Investigação aponta histórico de ameaças

De acordo com a denúncia, as apurações indicam que Gleicia manifestava interesse em encerrar o relacionamento, situação que, segundo o MPRO, não era aceita pelo investigado.

O documento relata ainda que, entre janeiro e maio deste ano, a vítima teria sido alvo de ameaças de morte praticadas pelo acusado em um contexto de violência doméstica e familiar. As ameaças teriam ocorrido com o uso de uma faca.

Esses episódios foram incorporados à acusação apresentada pelo Ministério Público.

Ministério Público sustenta feminicídio qualificado

Na ação penal, o MPRO atribui ao acusado o crime de feminicídio com qualificadoras. Entre os argumentos apresentados está a alegação de que o homicídio teria sido motivado pelo inconformismo do denunciado diante da intenção da vítima de terminar o relacionamento.

A acusação também sustenta que Gleicia foi surpreendida pelo disparo e não teve oportunidade de se defender.

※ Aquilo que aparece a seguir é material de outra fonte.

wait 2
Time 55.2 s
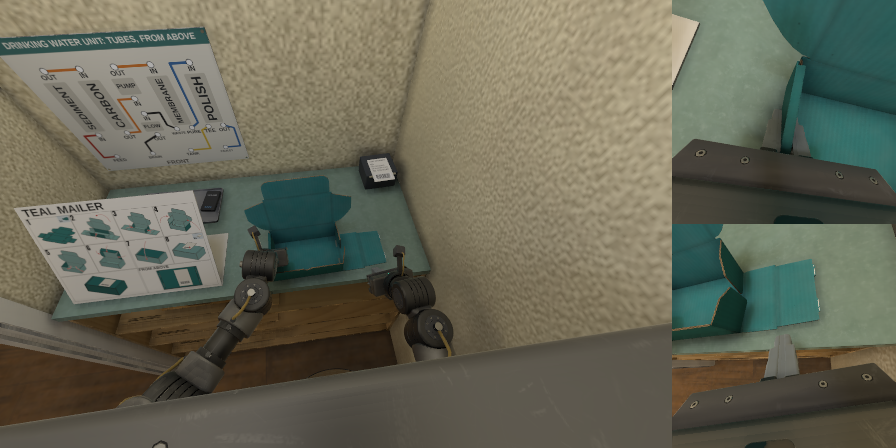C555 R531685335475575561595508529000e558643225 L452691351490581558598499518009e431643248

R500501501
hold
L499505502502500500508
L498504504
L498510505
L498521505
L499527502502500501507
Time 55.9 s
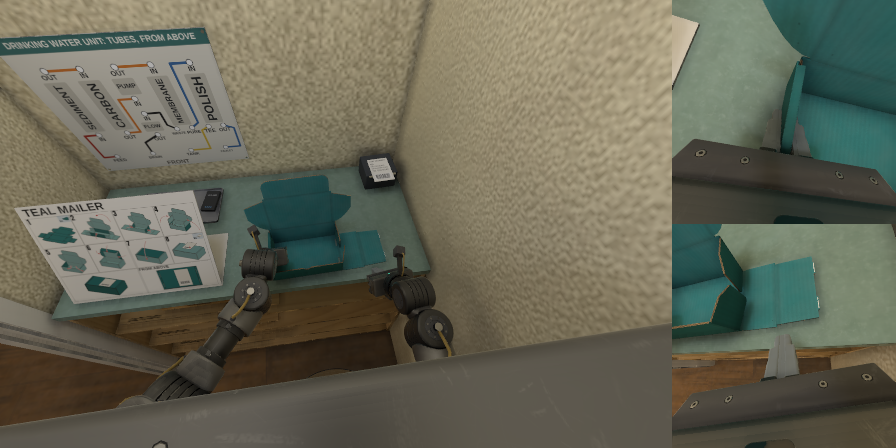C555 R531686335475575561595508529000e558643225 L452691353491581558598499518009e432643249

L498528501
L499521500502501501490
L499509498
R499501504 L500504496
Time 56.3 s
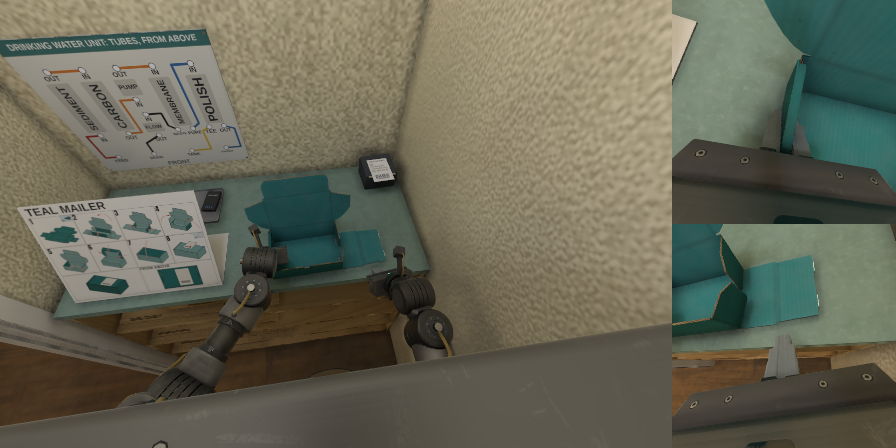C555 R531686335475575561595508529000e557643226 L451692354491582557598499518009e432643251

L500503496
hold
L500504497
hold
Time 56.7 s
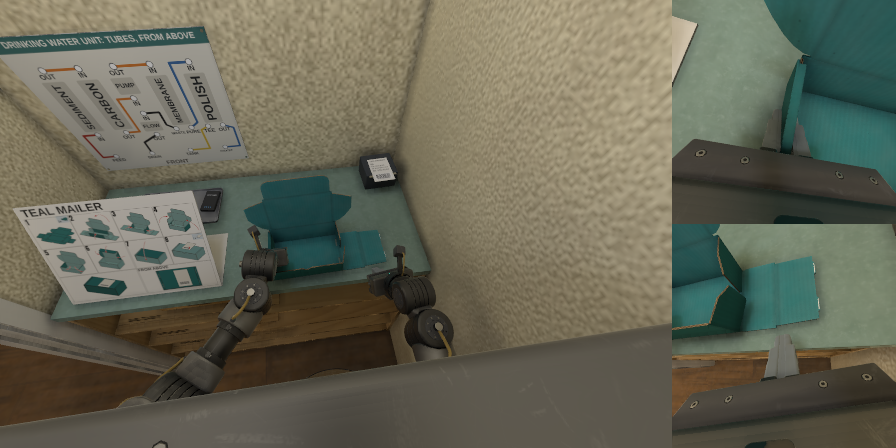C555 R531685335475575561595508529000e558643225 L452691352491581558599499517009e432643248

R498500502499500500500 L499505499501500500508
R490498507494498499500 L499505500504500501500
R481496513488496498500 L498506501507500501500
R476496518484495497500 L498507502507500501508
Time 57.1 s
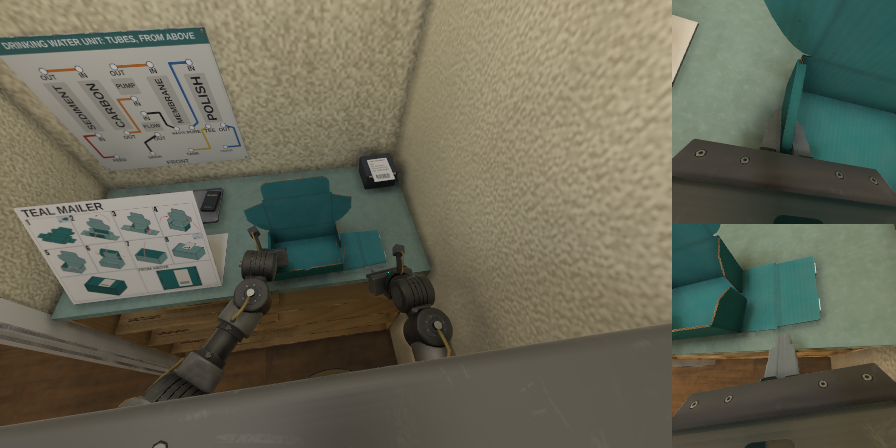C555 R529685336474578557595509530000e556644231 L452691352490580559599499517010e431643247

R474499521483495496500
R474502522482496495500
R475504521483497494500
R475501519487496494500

O Ministério Público destaca ainda que o caso ocorreu em contexto de violência doméstica e familiar contra a mulher.

Conforme a denúncia, a enfermeira deixou um filho de 16 anos, que teria sido a primeira pessoa a encontrá-la após o crime.

Outros dois indígenas também foram denunciados

As investigações apontam que, após o homicídio, o suspeito procurou dois indígenas que estavam em uma base da Fundação Nacional dos Povos Indígenas (Funai).

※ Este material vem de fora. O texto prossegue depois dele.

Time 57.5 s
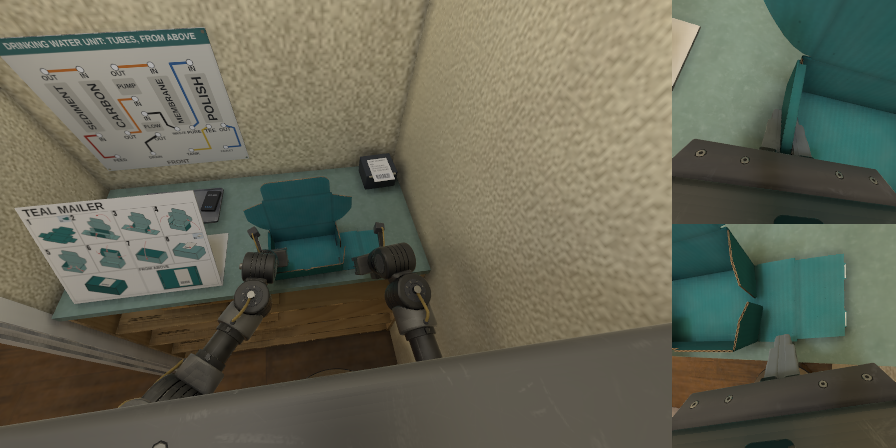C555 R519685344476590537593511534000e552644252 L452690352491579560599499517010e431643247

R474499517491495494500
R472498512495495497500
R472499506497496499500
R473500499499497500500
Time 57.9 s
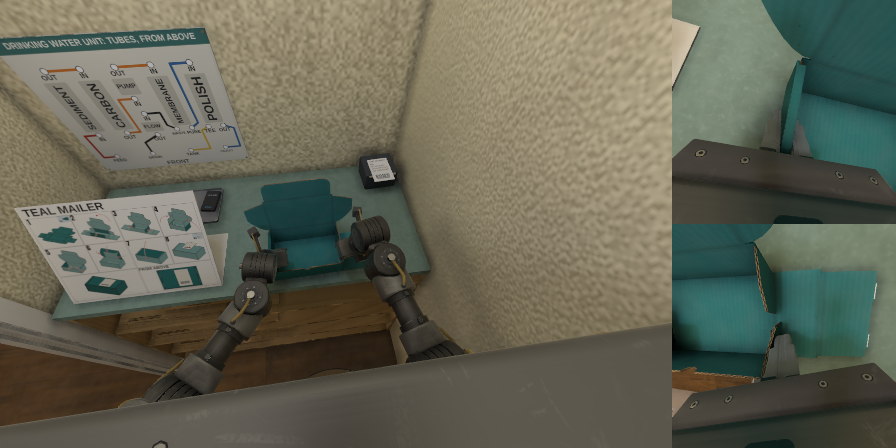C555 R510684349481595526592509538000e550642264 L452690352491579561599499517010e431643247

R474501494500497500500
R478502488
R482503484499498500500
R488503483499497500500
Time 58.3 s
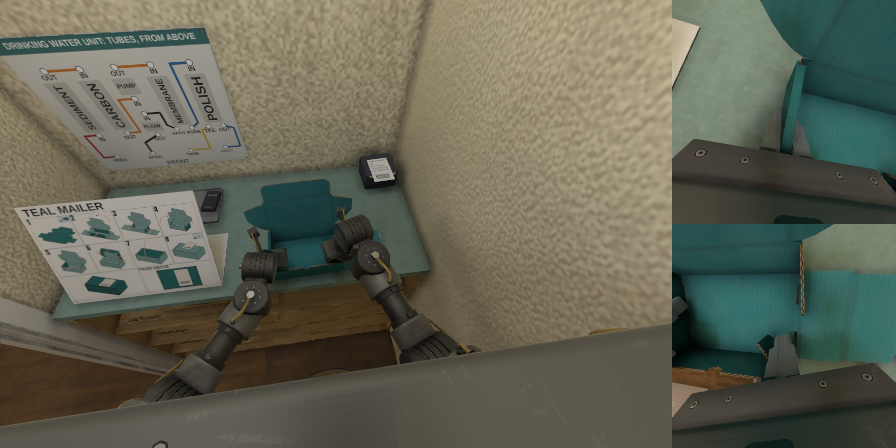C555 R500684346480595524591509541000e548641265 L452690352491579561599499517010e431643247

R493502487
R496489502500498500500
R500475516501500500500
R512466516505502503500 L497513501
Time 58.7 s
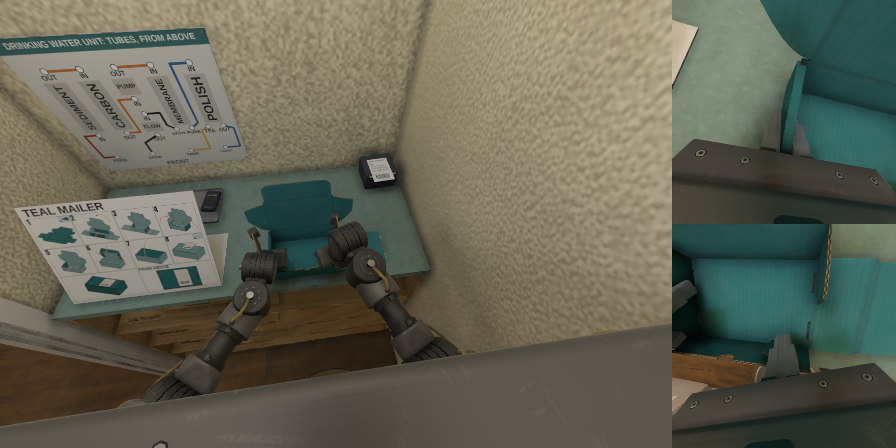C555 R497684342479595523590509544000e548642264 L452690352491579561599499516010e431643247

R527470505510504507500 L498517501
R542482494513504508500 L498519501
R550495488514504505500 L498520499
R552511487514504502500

Segundo a acusação, os dois teriam recebido a arma utilizada no crime e colaborado para escondê-la em uma área de floresta, com o objetivo de dificultar sua localização pelas autoridades.

Por esse motivo, ambos foram denunciados por supostamente prestarem auxílio ao autor após a prática do crime.

Pedido de indenização aos familiares

Além da acusação por feminicídio, o MPRO denunciou o suspeito por posse irregular de arma de fogo e pelo crime de ameaça contra a vítima.

O Ministério Público também solicitou à Justiça a fixação de um valor mínimo para reparação dos danos causados aos familiares de Gleicia Arikapu, caso haja condenação ao final do processo.

A denúncia será analisada pelo Poder Judiciário, que decidirá sobre o recebimento da ação penal e o prosseguimento do caso.